After the Saptapadi the bride and groom bow to the Pole Star with folded hands which is symbolic of their firm determination to observe constancy of the marital vows throughout life.
The wedding rituals conclude with the Varat (bridal procession). The Grihapravesh (bride entering her new home), the Devakotthapana (taking leave of the deities) and the Mandopodvasana (dismantling of the marriage pandal).

Griha Pravesh
The first ritual for the bride as she crosses the threshold of her new home is as old as the Deccan hills. The bridal house is festooned with mango leaves and marigolds. The bride lifts her pretty henna'd foot and gently kicks a wooden measure piled high with grains of rice.

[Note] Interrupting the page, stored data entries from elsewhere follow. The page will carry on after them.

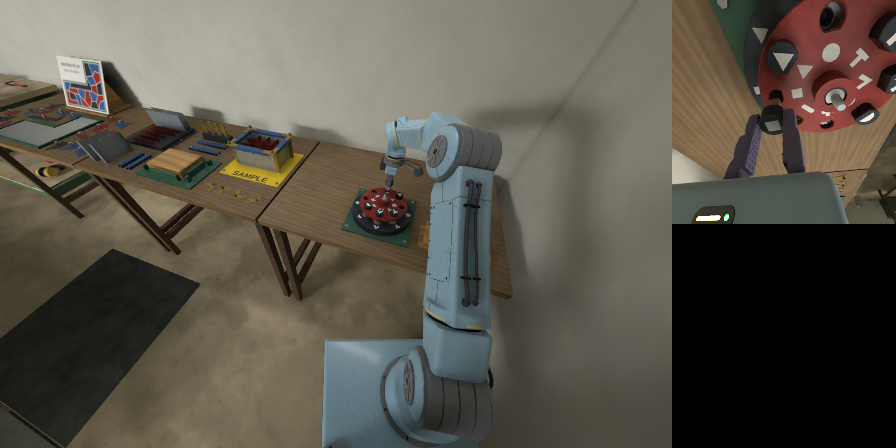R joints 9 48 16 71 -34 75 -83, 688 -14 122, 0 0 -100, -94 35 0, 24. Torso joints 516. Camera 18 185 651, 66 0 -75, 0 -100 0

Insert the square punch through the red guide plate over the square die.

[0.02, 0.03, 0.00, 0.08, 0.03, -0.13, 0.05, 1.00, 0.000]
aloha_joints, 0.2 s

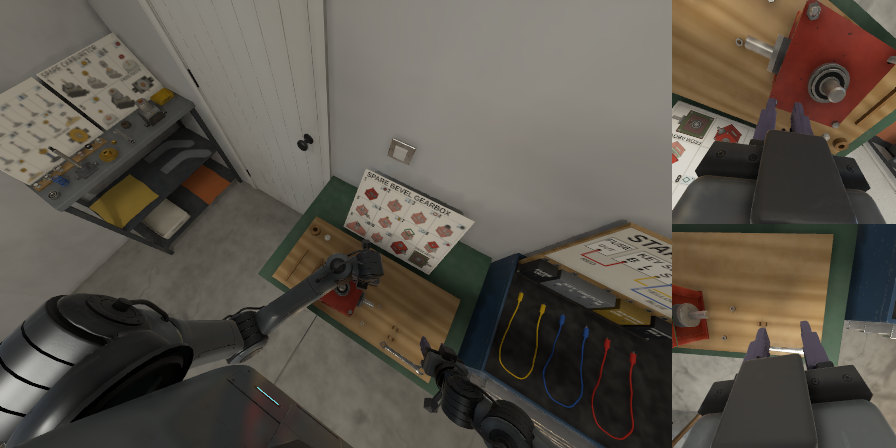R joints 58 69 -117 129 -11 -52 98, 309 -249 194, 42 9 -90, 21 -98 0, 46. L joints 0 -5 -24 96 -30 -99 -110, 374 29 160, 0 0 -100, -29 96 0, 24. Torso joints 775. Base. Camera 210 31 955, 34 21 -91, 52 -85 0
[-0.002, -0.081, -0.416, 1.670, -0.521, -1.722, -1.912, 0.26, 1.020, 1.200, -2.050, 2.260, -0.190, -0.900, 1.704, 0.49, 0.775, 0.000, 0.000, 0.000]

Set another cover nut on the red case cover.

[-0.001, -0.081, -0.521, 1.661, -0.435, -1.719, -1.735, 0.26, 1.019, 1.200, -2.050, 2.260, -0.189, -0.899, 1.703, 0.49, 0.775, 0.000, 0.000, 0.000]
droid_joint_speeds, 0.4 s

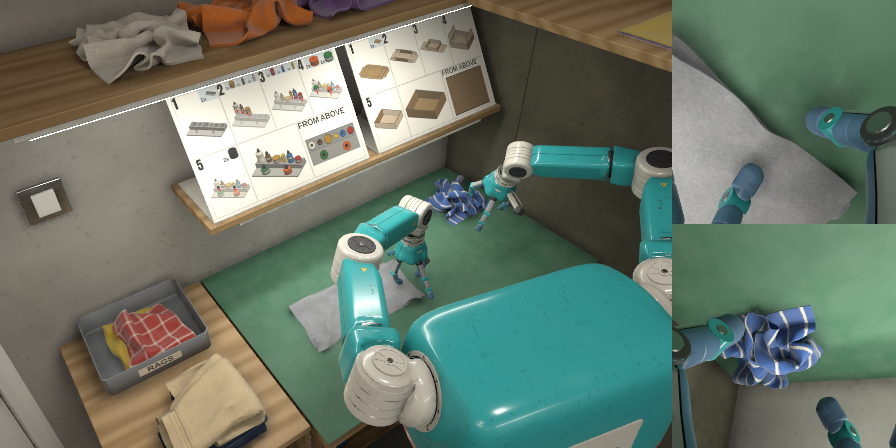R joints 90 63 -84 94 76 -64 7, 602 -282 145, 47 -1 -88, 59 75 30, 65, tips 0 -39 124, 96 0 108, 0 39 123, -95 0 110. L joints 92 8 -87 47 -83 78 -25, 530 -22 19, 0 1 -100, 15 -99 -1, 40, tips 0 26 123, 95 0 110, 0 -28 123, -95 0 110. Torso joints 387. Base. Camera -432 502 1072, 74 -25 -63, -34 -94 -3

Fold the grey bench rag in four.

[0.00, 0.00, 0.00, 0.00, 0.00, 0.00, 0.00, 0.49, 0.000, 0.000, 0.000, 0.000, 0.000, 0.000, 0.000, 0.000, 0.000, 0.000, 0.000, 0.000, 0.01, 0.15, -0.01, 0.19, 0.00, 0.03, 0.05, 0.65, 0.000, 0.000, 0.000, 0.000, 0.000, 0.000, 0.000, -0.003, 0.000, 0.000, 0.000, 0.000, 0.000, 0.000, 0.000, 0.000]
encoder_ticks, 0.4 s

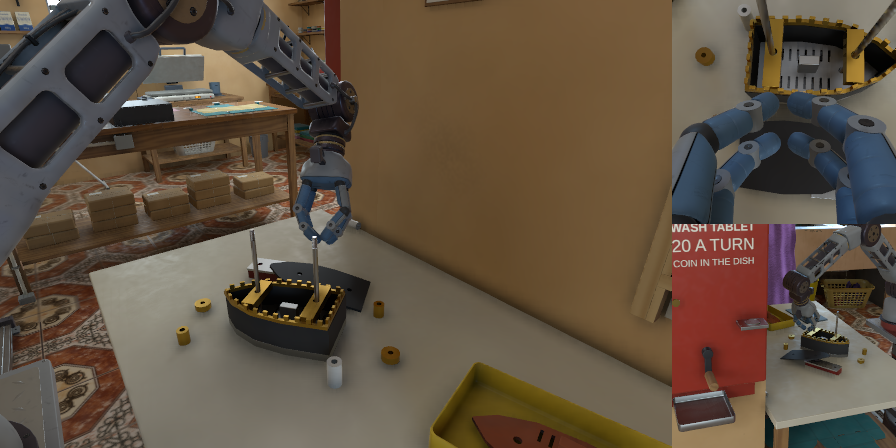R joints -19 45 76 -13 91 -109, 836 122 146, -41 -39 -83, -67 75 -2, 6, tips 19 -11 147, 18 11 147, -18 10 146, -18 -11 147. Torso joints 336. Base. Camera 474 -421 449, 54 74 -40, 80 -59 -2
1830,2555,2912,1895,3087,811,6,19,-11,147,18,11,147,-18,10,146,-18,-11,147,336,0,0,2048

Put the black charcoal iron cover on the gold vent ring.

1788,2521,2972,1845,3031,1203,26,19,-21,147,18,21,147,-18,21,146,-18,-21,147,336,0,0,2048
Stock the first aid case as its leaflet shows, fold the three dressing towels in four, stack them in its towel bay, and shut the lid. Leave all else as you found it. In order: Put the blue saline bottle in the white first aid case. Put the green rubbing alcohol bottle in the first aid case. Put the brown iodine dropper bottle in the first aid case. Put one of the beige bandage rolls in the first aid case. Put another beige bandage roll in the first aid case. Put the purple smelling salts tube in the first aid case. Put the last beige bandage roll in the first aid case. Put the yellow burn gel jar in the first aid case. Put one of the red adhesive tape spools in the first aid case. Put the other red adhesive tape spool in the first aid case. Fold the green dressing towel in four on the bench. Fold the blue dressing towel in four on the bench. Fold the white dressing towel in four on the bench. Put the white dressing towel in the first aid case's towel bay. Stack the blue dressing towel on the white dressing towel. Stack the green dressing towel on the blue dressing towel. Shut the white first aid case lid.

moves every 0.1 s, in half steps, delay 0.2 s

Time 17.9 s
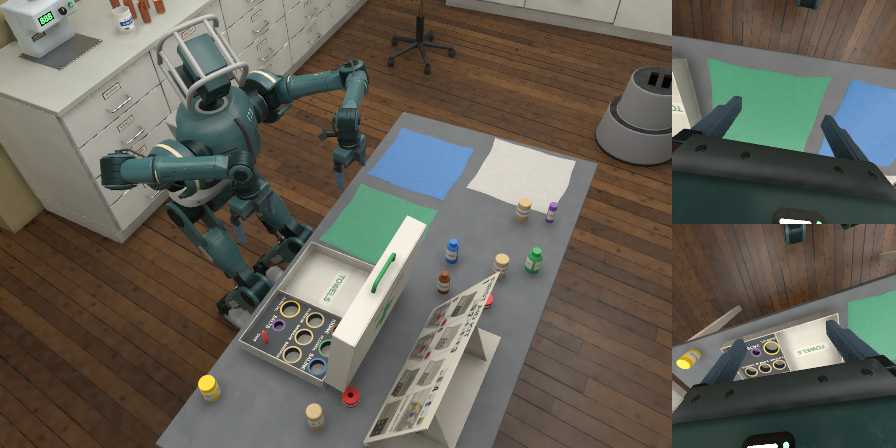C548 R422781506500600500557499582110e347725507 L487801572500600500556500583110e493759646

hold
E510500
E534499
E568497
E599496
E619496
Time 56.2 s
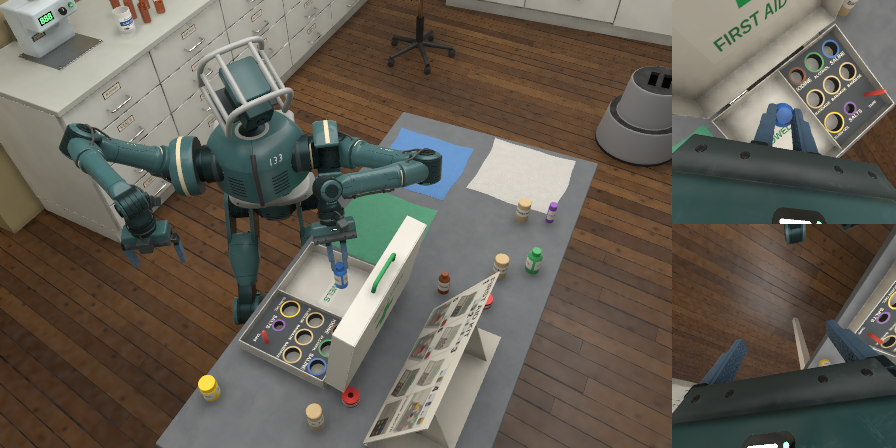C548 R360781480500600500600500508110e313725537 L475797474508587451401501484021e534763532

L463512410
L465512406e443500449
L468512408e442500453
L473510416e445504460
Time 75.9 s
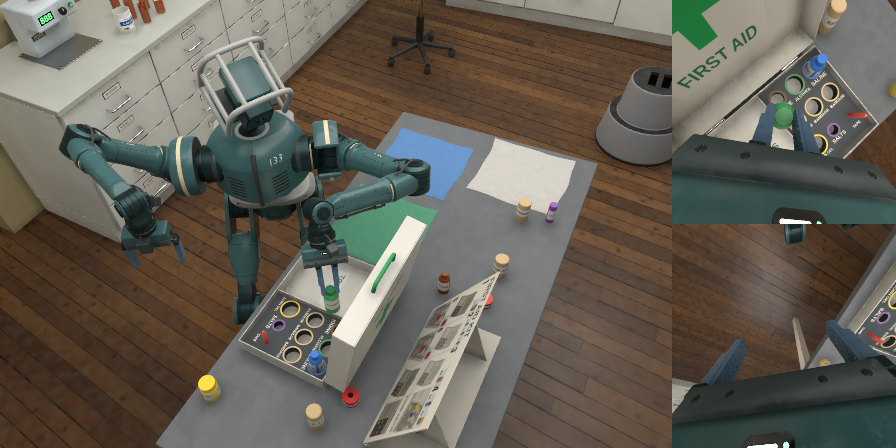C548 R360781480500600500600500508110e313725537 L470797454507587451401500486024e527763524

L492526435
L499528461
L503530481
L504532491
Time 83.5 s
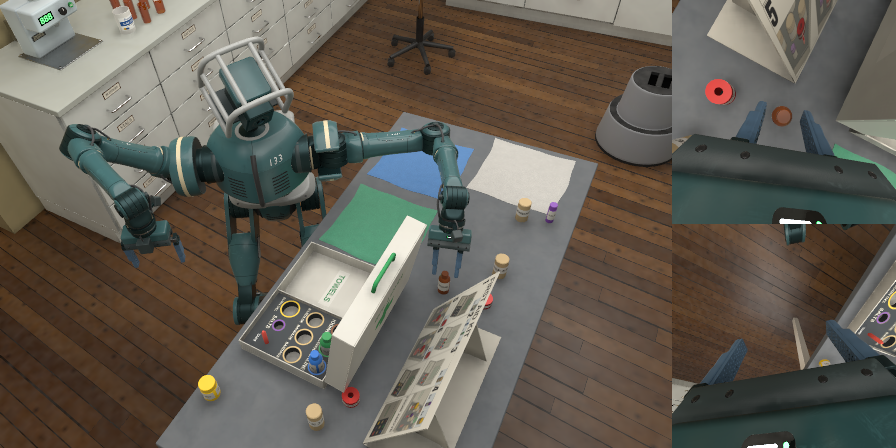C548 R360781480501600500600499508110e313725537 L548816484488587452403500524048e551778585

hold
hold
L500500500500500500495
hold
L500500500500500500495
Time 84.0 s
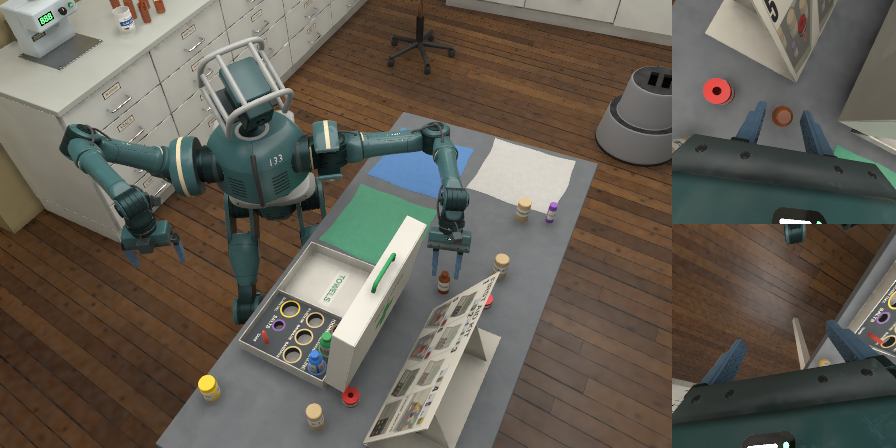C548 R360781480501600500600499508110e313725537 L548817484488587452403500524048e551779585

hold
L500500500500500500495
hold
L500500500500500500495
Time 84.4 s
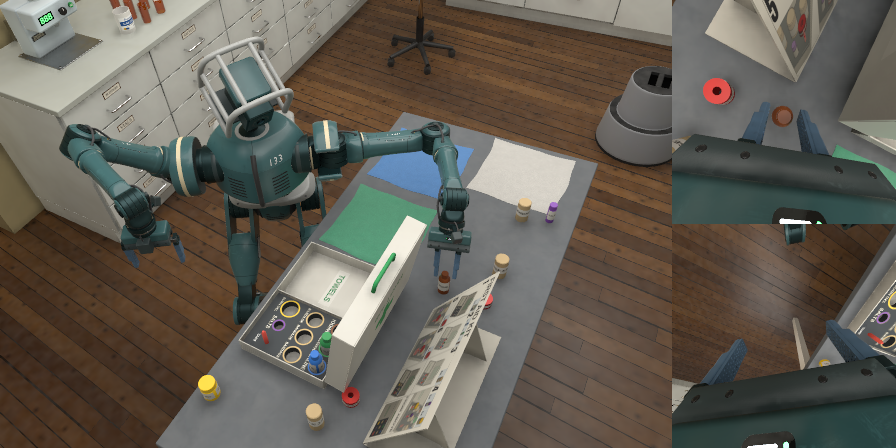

The grains spill over and scatter inside the living room door. At this moment, the bride is supposed to be an incarnation of Lakshmi, the goddess of wealth, bringing to the family fortune, as symbolized by the rice grains spilling inside the marital home.
Wedding Dinner
At the culmination of the wedding ceremonies, is the wedding banquet, which is attended by all the family members, relatives and friends of the bride and the groom. The diners sits on paats (low platforms) set on the floor. The bride sits on a red paat.
She is draped in a nine yard Paithani Saree of royal blue silk edged with maroon and gold. A black dot of coal is placed on her cheek to keep evil spirits away. The floor where diners is decorated with rangoli curlicues made with red, green and white colored powders. Incense is burnt while large metal plates are set in the center of each rangoli pattern. The food is laid out on plates set in a special unchanging order. 
Maharashtrian food normally consists of puri baji, shrikhand, bhasundi, masala bhat and bhajiyas.